Marvel répond à la demande des fans LGBT+ qui voulaient qu'un héros les représente à l'écran.

L'objectif de la série reste quand même de remettre Loki sur l'échiquier pour qu'il puisse revenir dans le MCU. Elle doit aussi ouvrir le bal des multiverses dont les comics Marvel ont le secret. Ce n'est pas un hasard si le showrunner de Loki n'est autre que Michael Waldron, un vétéran de Rick et Morty mais également le scénariste du prochain Dr Strange in the Multiverse Madness, prévu pour mars 2022 sous la houlette de Sam Raimi.

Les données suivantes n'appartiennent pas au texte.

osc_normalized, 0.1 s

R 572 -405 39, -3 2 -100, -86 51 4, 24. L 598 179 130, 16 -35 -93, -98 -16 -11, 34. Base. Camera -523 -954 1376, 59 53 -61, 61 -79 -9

Se démarquant des blockbusters, la série Loki est une véritable cure de chill, avec beaucoup moins d'action et beaucoup plus de Tom Hiddleston, trop heureux de monologuer. On peut dès lors se poser la question: dans le cas où le Loki que l'on connait faisait la cour à un autre lui-même, homme comme femme, serait-ce de l'inceste ou de la masturbation?